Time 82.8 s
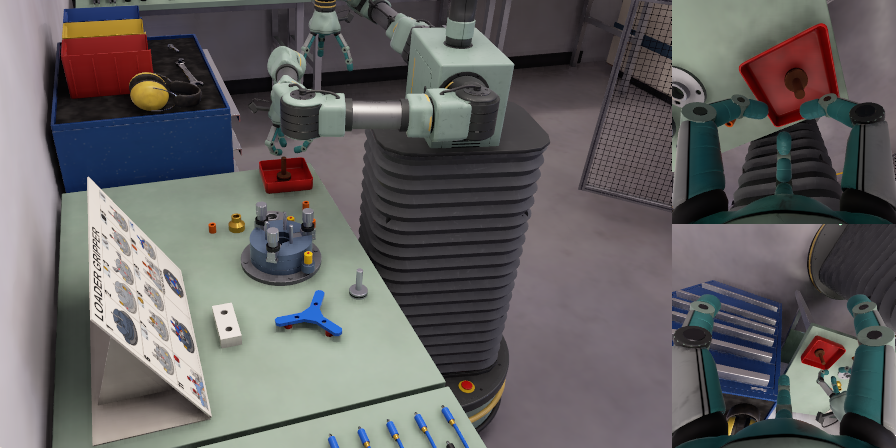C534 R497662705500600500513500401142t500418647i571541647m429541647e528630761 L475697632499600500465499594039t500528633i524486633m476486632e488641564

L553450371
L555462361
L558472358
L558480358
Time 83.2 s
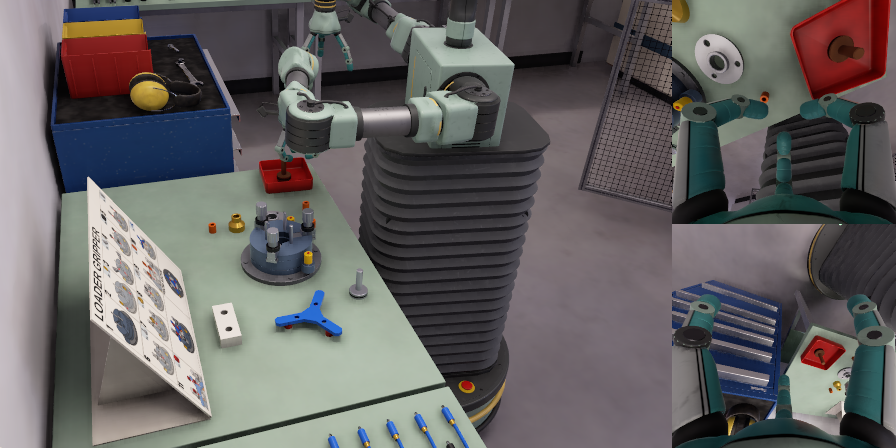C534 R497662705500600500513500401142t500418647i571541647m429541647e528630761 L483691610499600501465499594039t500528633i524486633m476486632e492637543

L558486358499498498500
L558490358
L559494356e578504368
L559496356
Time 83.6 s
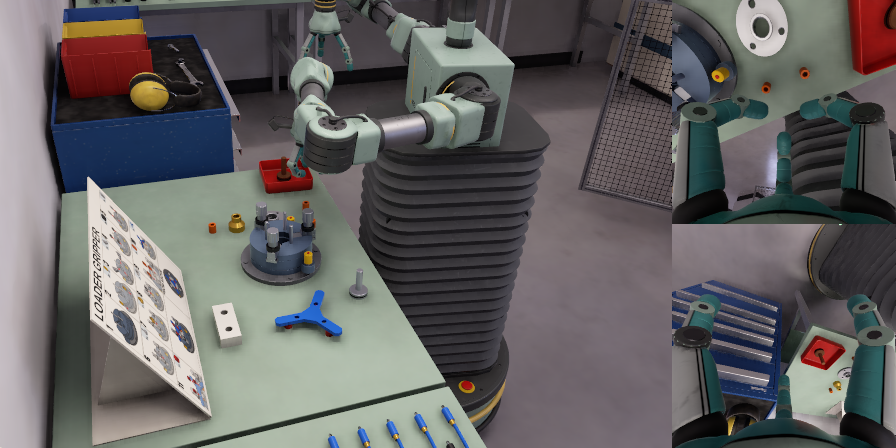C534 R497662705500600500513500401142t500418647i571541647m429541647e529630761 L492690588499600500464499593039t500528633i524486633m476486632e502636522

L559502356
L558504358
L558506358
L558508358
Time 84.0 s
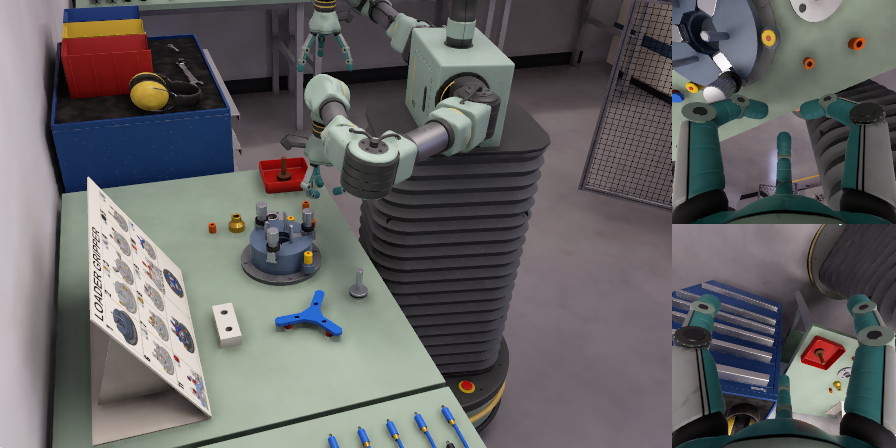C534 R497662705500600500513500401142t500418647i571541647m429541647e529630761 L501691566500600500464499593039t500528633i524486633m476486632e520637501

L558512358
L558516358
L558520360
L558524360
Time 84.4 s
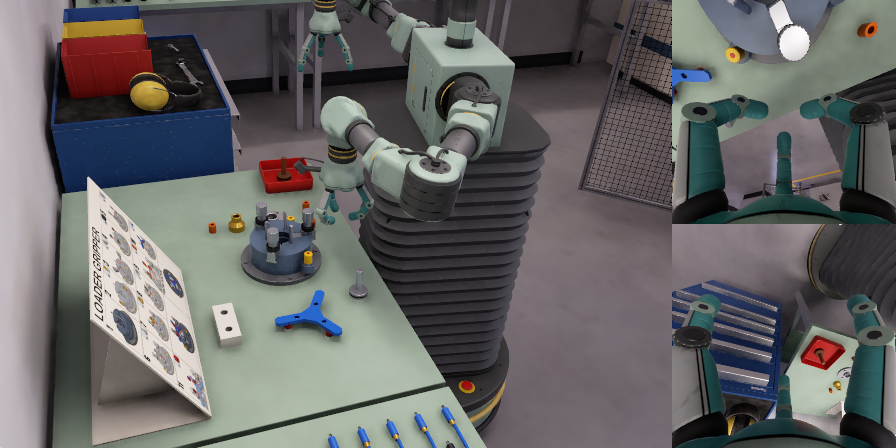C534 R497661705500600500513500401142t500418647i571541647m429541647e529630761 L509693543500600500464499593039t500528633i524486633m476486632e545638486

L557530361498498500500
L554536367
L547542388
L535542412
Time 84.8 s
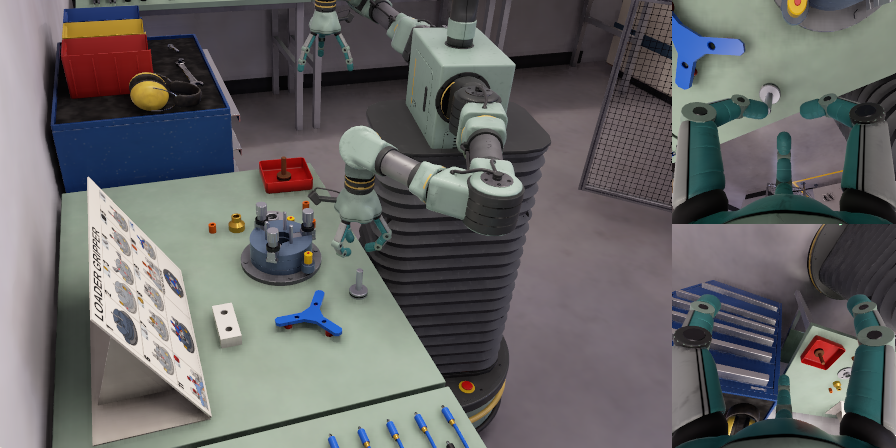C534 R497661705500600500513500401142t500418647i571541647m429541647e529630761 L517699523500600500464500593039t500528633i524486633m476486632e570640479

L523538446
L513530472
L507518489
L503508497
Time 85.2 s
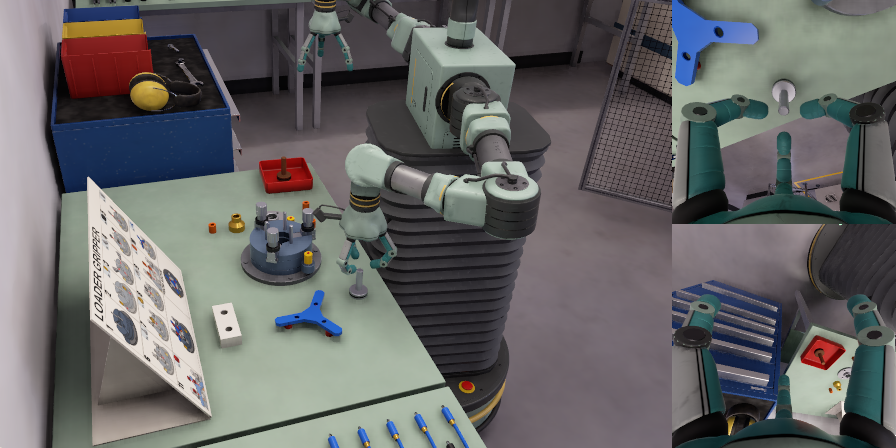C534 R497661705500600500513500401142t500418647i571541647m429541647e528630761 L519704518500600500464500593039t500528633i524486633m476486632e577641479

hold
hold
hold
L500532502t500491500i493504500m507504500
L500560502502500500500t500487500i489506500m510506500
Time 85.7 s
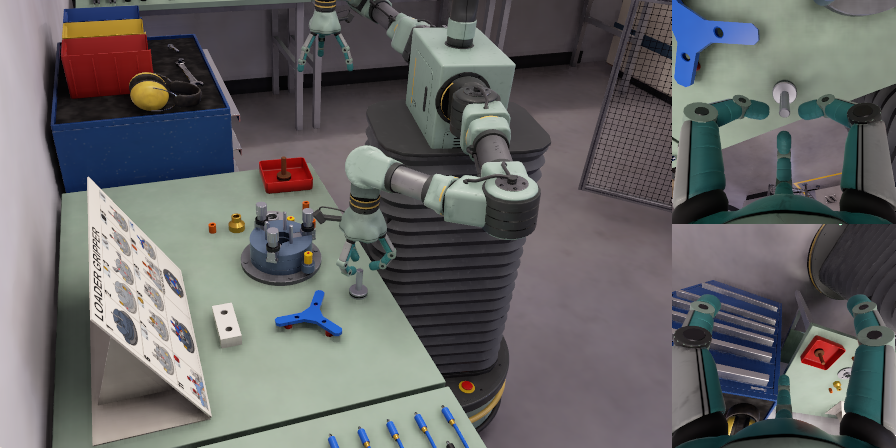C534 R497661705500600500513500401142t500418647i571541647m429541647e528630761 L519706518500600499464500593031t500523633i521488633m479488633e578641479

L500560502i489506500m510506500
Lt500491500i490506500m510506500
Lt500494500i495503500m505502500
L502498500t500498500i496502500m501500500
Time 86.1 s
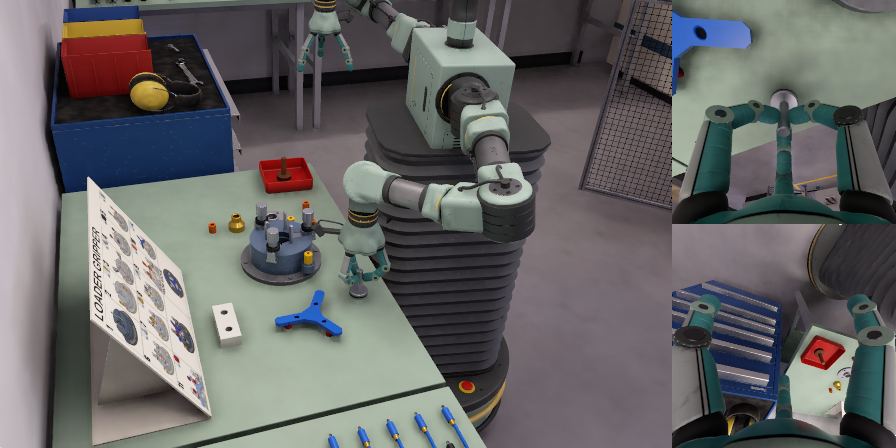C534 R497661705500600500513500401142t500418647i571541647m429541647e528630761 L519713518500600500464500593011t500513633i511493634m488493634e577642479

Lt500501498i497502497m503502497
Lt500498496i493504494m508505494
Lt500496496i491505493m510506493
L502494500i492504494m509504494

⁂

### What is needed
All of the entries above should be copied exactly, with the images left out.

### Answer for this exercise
Time 82.8 s
C534 R497662705500600500513500401142t500418647i571541647m429541647e528630761 L475697632499600500465499594039t500528633i524486633m476486632e488641564

L553450371
L555462361
L558472358
L558480358
Time 83.2 s
C534 R497662705500600500513500401142t500418647i571541647m429541647e528630761 L483691610499600501465499594039t500528633i524486633m476486632e492637543

L558486358499498498500
L558490358
L559494356e578504368
L559496356
Time 83.6 s
C534 R497662705500600500513500401142t500418647i571541647m429541647e529630761 L492690588499600500464499593039t500528633i524486633m476486632e502636522

L559502356
L558504358
L558506358
L558508358
Time 84.0 s
C534 R497662705500600500513500401142t500418647i571541647m429541647e529630761 L501691566500600500464499593039t500528633i524486633m476486632e520637501

L558512358
L558516358
L558520360
L558524360
Time 84.4 s
C534 R497661705500600500513500401142t500418647i571541647m429541647e529630761 L509693543500600500464499593039t500528633i524486633m476486632e545638486

L557530361498498500500
L554536367
L547542388
L535542412
Time 84.8 s
C534 R497661705500600500513500401142t500418647i571541647m429541647e529630761 L517699523500600500464500593039t500528633i524486633m476486632e570640479

L523538446
L513530472
L507518489
L503508497
Time 85.2 s
C534 R497661705500600500513500401142t500418647i571541647m429541647e528630761 L519704518500600500464500593039t500528633i524486633m476486632e577641479

hold
hold
hold
L500532502t500491500i493504500m507504500
L500560502502500500500t500487500i489506500m510506500
Time 85.7 s
C534 R497661705500600500513500401142t500418647i571541647m429541647e528630761 L519706518500600499464500593031t500523633i521488633m479488633e578641479

L500560502i489506500m510506500
Lt500491500i490506500m510506500
Lt500494500i495503500m505502500
L502498500t500498500i496502500m501500500
Time 86.1 s
C534 R497661705500600500513500401142t500418647i571541647m429541647e528630761 L519713518500600500464500593011t500513633i511493634m488493634e577642479

Lt500501498i497502497m503502497
Lt500498496i493504494m508505494
Lt500496496i491505493m510506493
L502494500i492504494m509504494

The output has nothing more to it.